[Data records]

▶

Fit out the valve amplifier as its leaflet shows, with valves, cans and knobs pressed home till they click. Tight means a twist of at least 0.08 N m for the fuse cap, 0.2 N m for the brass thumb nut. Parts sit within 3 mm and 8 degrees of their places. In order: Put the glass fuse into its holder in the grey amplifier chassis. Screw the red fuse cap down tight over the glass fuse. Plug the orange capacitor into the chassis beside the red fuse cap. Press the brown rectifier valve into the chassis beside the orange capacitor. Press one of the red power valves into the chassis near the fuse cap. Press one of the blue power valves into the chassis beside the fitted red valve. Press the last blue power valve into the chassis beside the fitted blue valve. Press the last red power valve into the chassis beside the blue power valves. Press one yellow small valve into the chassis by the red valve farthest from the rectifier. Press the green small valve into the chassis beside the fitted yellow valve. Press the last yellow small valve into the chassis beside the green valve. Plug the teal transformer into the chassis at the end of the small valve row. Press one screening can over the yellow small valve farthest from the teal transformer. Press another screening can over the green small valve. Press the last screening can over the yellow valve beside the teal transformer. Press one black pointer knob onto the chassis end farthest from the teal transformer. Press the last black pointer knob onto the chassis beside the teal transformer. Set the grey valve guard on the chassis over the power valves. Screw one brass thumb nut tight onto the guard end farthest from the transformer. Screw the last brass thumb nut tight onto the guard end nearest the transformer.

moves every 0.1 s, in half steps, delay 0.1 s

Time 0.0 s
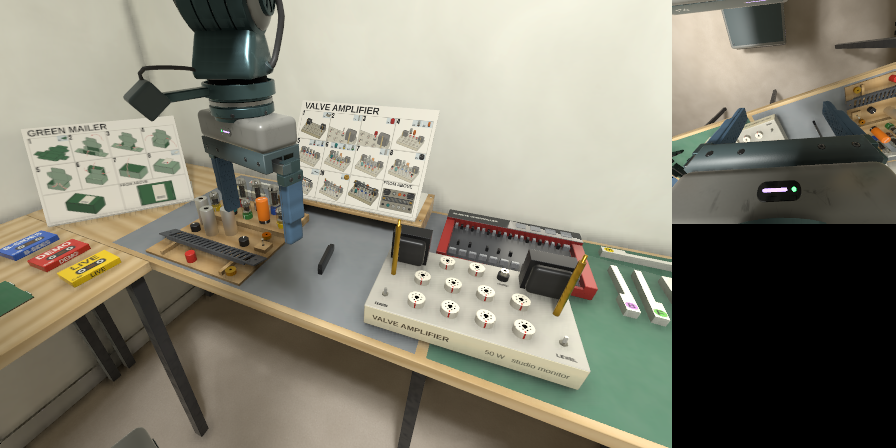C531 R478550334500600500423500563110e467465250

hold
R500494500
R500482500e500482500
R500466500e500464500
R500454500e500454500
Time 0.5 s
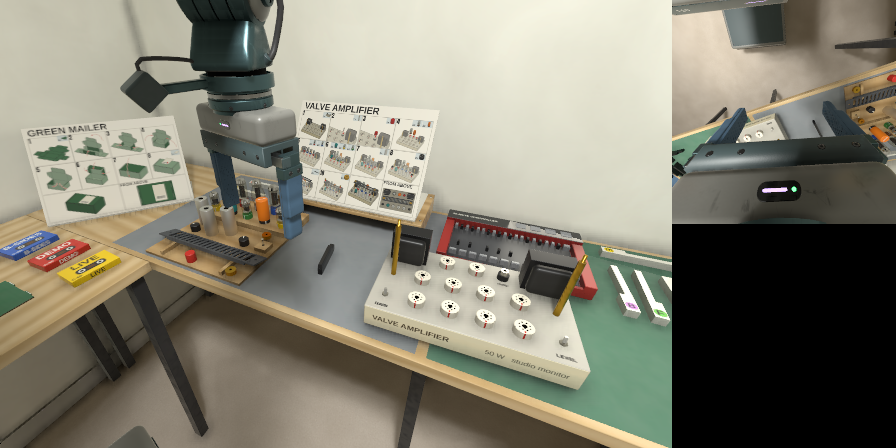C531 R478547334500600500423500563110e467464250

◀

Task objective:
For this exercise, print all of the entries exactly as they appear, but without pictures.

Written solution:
Fit out the valve amplifier as its leaflet shows, with valves, cans and knobs pressed home till they click. Tight means a twist of at least 0.08 N m for the fuse cap, 0.2 N m for the brass thumb nut. Parts sit within 3 mm and 8 degrees of their places. In order: Put the glass fuse into its holder in the grey amplifier chassis. Screw the red fuse cap down tight over the glass fuse. Plug the orange capacitor into the chassis beside the red fuse cap. Press the brown rectifier valve into the chassis beside the orange capacitor. Press one of the red power valves into the chassis near the fuse cap. Press one of the blue power valves into the chassis beside the fitted red valve. Press the last blue power valve into the chassis beside the fitted blue valve. Press the last red power valve into the chassis beside the blue power valves. Press one yellow small valve into the chassis by the red valve farthest from the rectifier. Press the green small valve into the chassis beside the fitted yellow valve. Press the last yellow small valve into the chassis beside the green valve. Plug the teal transformer into the chassis at the end of the small valve row. Press one screening can over the yellow small valve farthest from the teal transformer. Press another screening can over the green small valve. Press the last screening can over the yellow valve beside the teal transformer. Press one black pointer knob onto the chassis end farthest from the teal transformer. Press the last black pointer knob onto the chassis beside the teal transformer. Set the grey valve guard on the chassis over the power valves. Screw one brass thumb nut tight onto the guard end farthest from the transformer. Screw the last brass thumb nut tight onto the guard end nearest the transformer.

moves every 0.1 s, in half steps, delay 0.1 s

Time 0.0 s
C531 R478550334500600500423500563110e467465250

hold
R500494500
R500482500e500482500
R500466500e500464500
R500454500e500454500
Time 0.5 s
C531 R478547334500600500423500563110e467464250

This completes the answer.